Frequently Asked Questions
Q: Fuzzsaw crashes when I try to open it?
A: Fuzzware requires version 3.5 of the .Net framework, make sure you have that installed.
Q: My fuzzing target already consumes XML, but it errors if I add a namespace to the XML and it seems
like Schemer always adds a namespace, can I turn that off?
A: Not currently, what you can do though is add a new root node to your XSD and XML so that the
namespace appears on that node and then add the SchemaAttributeCommand sac:markup="remove" to
that node. This command will remove remove the markup of this node so that it doesn't appear
in the output.
Q: I am fuzzing an XML format that has a standard XSD, however Schemer errors when it tries to
compile the XSD?
A: Schemer uses the .Net libraries for compiling the XSD, so it's a case of satisfying .Net. The
problem can usually be fixed by adjusting the imports, includes and referenced namespaces of the
XSD files involved. XSD's that use xml:lang from the 1998 XML Schema definition can be problematic,
but XPS shows how this can be solved (copy xml.xsd and all the dtd files to the XSD directory).
Q: When I output to the an executable it can't find the test case file?
A: The [filename] variable will be the 'Output Directory' concatenated with the test case filename,
however many application require a full path to the file, so you need to prepend the path to the
'Output Directory' in the 'Command Line'.

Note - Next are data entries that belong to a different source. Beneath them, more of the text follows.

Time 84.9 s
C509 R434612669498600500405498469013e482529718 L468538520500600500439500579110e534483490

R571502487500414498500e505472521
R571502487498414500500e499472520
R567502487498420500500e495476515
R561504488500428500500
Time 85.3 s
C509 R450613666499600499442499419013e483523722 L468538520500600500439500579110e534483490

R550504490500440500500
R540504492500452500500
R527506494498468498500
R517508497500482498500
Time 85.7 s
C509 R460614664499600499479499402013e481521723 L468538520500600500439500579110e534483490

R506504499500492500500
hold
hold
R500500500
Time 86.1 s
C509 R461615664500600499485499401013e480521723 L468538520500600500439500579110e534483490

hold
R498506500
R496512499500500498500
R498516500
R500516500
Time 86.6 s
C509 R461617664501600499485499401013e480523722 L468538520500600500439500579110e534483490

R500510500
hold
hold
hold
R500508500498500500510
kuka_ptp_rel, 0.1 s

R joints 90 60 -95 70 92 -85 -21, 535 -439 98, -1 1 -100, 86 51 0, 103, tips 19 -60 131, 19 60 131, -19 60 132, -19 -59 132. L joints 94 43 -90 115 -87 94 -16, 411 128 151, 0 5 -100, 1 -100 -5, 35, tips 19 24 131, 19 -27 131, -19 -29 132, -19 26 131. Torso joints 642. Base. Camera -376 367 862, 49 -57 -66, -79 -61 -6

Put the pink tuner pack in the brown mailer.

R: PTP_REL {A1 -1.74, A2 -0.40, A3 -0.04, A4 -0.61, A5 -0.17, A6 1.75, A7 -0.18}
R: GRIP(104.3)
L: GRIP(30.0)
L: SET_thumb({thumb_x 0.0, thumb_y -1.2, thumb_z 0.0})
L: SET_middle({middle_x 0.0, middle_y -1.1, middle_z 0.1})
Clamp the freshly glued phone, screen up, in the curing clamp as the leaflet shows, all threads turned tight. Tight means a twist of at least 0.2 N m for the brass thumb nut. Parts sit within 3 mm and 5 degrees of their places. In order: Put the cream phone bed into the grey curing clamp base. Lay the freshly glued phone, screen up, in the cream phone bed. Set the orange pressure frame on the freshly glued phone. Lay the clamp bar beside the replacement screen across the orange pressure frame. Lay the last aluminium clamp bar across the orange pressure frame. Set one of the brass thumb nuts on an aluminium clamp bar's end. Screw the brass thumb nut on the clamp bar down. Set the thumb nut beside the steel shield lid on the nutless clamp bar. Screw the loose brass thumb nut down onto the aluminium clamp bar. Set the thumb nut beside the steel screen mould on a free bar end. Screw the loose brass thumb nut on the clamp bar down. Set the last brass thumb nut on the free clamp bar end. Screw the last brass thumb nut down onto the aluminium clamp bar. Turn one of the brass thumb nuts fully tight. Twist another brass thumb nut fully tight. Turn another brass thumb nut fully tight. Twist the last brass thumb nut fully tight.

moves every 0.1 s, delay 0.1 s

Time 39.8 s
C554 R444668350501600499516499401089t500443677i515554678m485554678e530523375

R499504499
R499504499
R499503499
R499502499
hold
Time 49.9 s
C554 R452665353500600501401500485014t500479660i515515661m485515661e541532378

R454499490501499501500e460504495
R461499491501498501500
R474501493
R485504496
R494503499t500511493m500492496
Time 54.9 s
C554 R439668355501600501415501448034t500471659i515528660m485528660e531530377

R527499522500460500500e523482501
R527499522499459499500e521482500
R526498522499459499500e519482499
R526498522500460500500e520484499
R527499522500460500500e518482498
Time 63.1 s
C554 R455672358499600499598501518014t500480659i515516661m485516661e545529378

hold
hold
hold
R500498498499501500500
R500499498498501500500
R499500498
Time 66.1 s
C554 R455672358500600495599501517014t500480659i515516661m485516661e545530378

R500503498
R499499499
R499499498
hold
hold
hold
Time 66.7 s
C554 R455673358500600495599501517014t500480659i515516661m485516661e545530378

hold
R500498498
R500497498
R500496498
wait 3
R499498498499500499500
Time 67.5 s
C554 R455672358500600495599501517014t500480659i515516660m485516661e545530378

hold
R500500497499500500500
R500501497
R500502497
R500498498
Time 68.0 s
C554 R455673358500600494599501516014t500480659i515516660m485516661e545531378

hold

E.g. If 'Output Directory' is 'Examples\Format\' then [filename] becomes 'Examples\Format\testcase.ext'
(where testcase.ext is a placeholder for the actual testcase filename), meaning that if the executable
requires a full path you should use a 'Command Line' of 'c:\Fuzzware\[filename]' (given you installed
Fuzzware at 'c:\Fuzzware'). Don't forget to use quotes if the path contains spaces.
Update: As of version 1.4 there is a new token you can use on the command line [workingdir]. This token
will be substituted with the current working directory. This should eliminate the need to hard code any paths
into the command line.
Q: I'm using Fuzzware version 1.4 on Vista and it needs to run with administrative privileges, why?
A: With the introduction of FuzzwareDBG this is a new requirement. Basically to register FuzzwareDBG as a
COM component or as the post-mortem debugger, admin credentials are required. The easiest solution was
just to require all the Fuzzware exe's to run elevated. It's something I could probably change if it
becomes an issue.
Q: Why doesn't Schemer support any of the date, time or duration XML Schema types?
A: Not any particularly good reason, just that there is currently no date or time fuzzer in Schemer. It is
tempting to just fuzz these as strings, but that would lead to just about all test cases being rejected as
invalid according to their type. If you need to fuzz date, time or duration types, change their type to string
and define a custom fuzzer for that node.
Should sufficient demand arise then I can add a date, time and duration fuzzer to Schemer in a future release.